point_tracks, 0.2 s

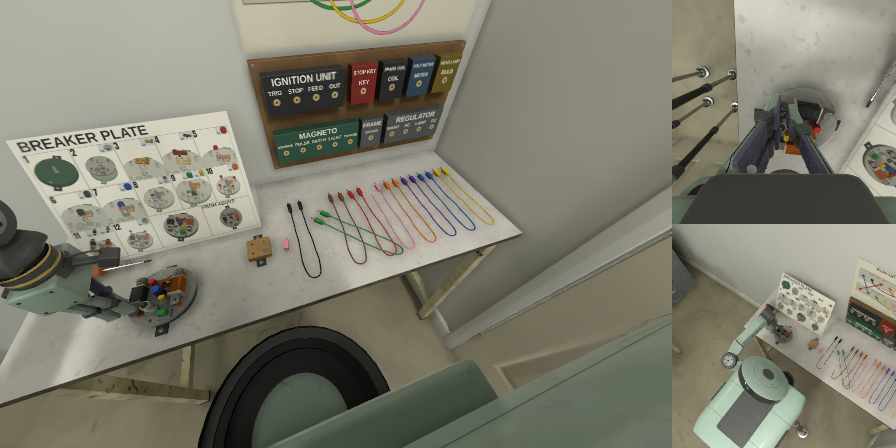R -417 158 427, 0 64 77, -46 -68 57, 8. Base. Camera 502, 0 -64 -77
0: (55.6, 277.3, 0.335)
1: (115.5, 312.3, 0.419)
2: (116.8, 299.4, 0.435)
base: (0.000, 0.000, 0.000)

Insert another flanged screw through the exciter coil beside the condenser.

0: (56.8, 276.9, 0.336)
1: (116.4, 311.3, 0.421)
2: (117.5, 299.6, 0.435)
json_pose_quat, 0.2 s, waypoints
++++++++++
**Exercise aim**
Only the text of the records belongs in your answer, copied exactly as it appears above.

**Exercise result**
point_tracks, 0.2 s

R -417 158 427, 0 64 77, -46 -68 57, 8. Base. Camera 502, 0 -64 -77
0: (55.6, 277.3, 0.335)
1: (115.5, 312.3, 0.419)
2: (116.8, 299.4, 0.435)
base: (0.000, 0.000, 0.000)

Insert another flanged screw through the exciter coil beside the condenser.

0: (56.8, 276.9, 0.336)
1: (116.4, 311.3, 0.421)
2: (117.5, 299.6, 0.435)
json_pose_quat, 0.2 s, waypoints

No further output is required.